Alma nos cuenta que Gustav trabajaba febrilmente, angustiado por la sensación de que le faltaría el tiempo para realizar la obra que el destino le había señalado, ya que se mantenía de continuo obsesionado por la idea de la muerte, de tal manera que su mujer llegó a motejarle de masoquista. Esto último me parece una banalidad a cargo de Alma. Lo que sí es evidente, y se advierte en toda su obra, es una profunda preocupación por el más allá y el sentido de la vida, que claramente se perciben en muchos momentos de la segunda sinfonía, donde al pasar de la más apasionada exaltación del espíritu a la más desolada tris teza. Se ha dicho que el inicio de esta sinfonía es de una gran majestuosidad, muy en la línea de Beethoven. Después de un delicioso andante, sigue el Scherzo, Sabido es que Mahler es un consumado maestro en cuanto al tratamiento del Scherzo se refiere. Pero éste de la segunda Sinfonía representa una cumbre no solamente en los del propio músico de Bohemia, sino en los de toda la historia de la música.
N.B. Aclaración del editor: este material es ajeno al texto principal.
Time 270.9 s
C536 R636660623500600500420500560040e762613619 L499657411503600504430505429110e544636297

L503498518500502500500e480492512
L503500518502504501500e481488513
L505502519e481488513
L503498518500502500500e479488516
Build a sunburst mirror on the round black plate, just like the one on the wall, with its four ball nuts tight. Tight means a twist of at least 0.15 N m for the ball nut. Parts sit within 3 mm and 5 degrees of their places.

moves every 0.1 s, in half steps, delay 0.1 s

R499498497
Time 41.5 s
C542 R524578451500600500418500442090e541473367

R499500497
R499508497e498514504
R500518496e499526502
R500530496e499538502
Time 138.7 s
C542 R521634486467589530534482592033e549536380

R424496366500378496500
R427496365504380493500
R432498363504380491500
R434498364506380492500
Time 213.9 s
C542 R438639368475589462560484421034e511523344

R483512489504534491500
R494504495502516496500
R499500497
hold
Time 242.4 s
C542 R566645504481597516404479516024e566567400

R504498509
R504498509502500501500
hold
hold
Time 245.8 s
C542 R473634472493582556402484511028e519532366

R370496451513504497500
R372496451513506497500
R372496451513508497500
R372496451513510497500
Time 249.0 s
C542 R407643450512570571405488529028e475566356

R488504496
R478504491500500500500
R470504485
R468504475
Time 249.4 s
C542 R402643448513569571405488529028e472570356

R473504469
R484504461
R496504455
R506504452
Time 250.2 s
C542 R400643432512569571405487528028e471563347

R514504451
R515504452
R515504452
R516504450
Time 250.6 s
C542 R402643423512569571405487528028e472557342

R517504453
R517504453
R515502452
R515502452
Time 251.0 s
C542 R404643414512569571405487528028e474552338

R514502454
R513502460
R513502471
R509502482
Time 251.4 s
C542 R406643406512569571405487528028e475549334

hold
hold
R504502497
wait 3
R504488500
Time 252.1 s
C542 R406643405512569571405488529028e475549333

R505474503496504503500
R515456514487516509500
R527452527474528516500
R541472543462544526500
El arranque del coro es escalofriante, como si nos recorriera un aleteo de ese algo, que tiene marcada su hora, y que inevitablemente algún día ha de llegar. Toda la sinfonía está llena de una gran carga emotiva, que se apodera del oyente desde los primeros compases, y afortunadamente ya no le deja durante la hora y media que dura su interpretación.

De la orquesta y director, ya hemos hablado en estas páginas -con ocasión de un concierto dedicado a Dvorak- como lo que en realidad son: una primerísima orquesta del mundo, un grandísimo director. Entre ellos se da una especial comunión afectiva, una particular compenetración, que hace que la música se produzca en su prístina y total belleza.

El coro muy nutrido, magnífico, sobresaliendo el grupo de tenores; de gran calidad las voces femeninas, así como los solistas; ¡a soprano con más volumen de voz con timbre más brillante, la contralto.

La versión, sin el menor énfasis, podemos calificarla con toda justicia de *fuera de serie». El maestro, con tan extraordinarios elementos, la hizo en la línea más tradicional, sin divismos inoportunos, que Neumann nunca ha querido, pero desentrañando el sentido de cada nota, como debe ser, y así lo hacían los grandes Mahlerianos, Mengelber, Klemperer y sobre todo Bruno Walter… Una versión que uno quisiera guardar en los mejores rincones de la memoria, conservarla mucho tiempo en el emocionado recuerdo.